Essa é a diferença entre ruído e relacionamento.
Se você ainda não coleta CPF de forma consistente, começa aí. Veja como estruturar isso com clube de vantagem e fidelização.
Como montar uma régua simples de relacionamento
Régua de relacionamento soa complicado, mas na prática é um conjunto de mensagens com critério de disparo. Começa assim:
Mensagem de boas-vindas: quando o cliente cadastra o CPF pela primeira vez, manda uma mensagem curta apresentando o clube, os benefícios e o contato direto da loja.
Mensagem de recorrência: para quem compra toda semana, avise antes da visita habitual. "Segunda já chegou frango novo" para quem sempre compra segunda. Simples, mas certeiro.
Mensagem de reativação: para quem ficou mais de 20 dias sem aparecer, uma mensagem curta com algo real: oferta específica, novidade do dia, ou apenas "tá sumido, o que tá achando?". Sem exagero, sem desconto todo dia.
Mensagem de datas: aniversário do cliente, data comemorativa local, inauguração de setor. Mensagem personalizada tem taxa de abertura muito acima da oferta genérica.
Você não precisa das quatro ao mesmo tempo. Começa por uma. Consistência importa mais do que sofisticação.
Formato que funciona: curto, direto e com contexto
O cliente do WhatsApp não quer ler parágrafo. Ele quer entender em 3 segundos se aquilo é pra ele.
Estrutura que funciona:
Linha 1: quem está falando e o que é (ex: "Mercado São Jorge aqui.")
Linha 2: o motivo concreto (ex: "Chegou costela bovina especial, R$ 29,90 o kg.")
Linha 3: o próximo passo (ex: "Passa hoje, a gente guarda uma peça.")
Três linhas. Nenhuma enrolação. O cliente entende, decide e responde.
Foto ou vídeo curto ajuda muito, especialmente para açougue, padaria e hortifrúti, onde o visual vende sozinho.
Erros comuns que destroem o canal
Disparar todo dia: o cliente para de abrir. Frequência ideal varia por loja, mas em geral 2 a 3 vezes por semana já é o teto para quem ainda não tem segmentação.
Mandar só oferta: oferta todo dia vira panfleto digital. Misture informação útil, novidade, dica de receita. O canal tem que ter valor além do preço.
Ignorar quem responde: se o cliente responde e ninguém atende, você destruiu a confiança. WhatsApp exige que alguém esteja do outro lado, mesmo que seja um atendente com roteiro simples.

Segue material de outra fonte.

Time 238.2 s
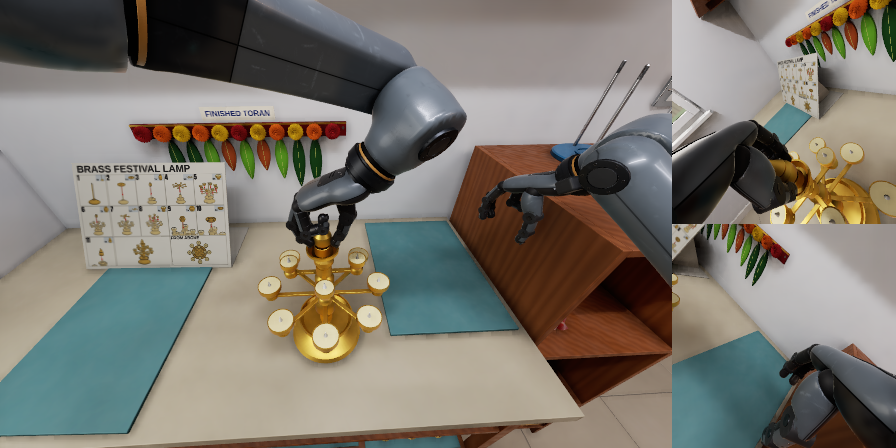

Usar número pessoal: use número dedicado ao mercado, de preferência WhatsApp Business com perfil configurado (horário, catálogo, respostas rápidas).
Não pedir opt-in: antes de colocar qualquer contato na lista, garanta que a pessoa autorizou receber mensagem do mercado. Isso protege você de bloqueios e de problemas com a LGPD.
O que fazer amanhã
Se você quer começar a usar WhatsApp de forma inteligente no seu mercado, começa com três ações simples:
- Separe os contatos que já compraram nos últimos 30 dias dos que estão inativos. São duas listas com abordagens diferentes.
- Escreva uma mensagem de 3 linhas para cada lista. Inativos: uma razão concreta para voltar. Ativos: uma novidade ou oferta do dia.
- Manda. Anota quantos responderam. Ajusta na próxima semana.
Não precisa de plataforma cara no começo. Precisa de critério e consistência.
Quando o volume de contatos ou a complexidade das réguas crescer, é hora de pensar em automação. Veja como o Coffchat resolve isso para supermercados que já têm dado e querem escalar sem perder o toque humano.
O que muda quando você faz certo
Supermercados que usam WhatsApp com dado e régua de relacionamento relatam aumento real de frequência de visita: cliente que ia uma vez por semana começa a ir duas. Não porque a oferta foi melhor, mas porque a comunicação chegou na hora certa, com o produto certo, para a pessoa certa.
Isso é fidelização de verdade. Não é disparo. É relacionamento com dado.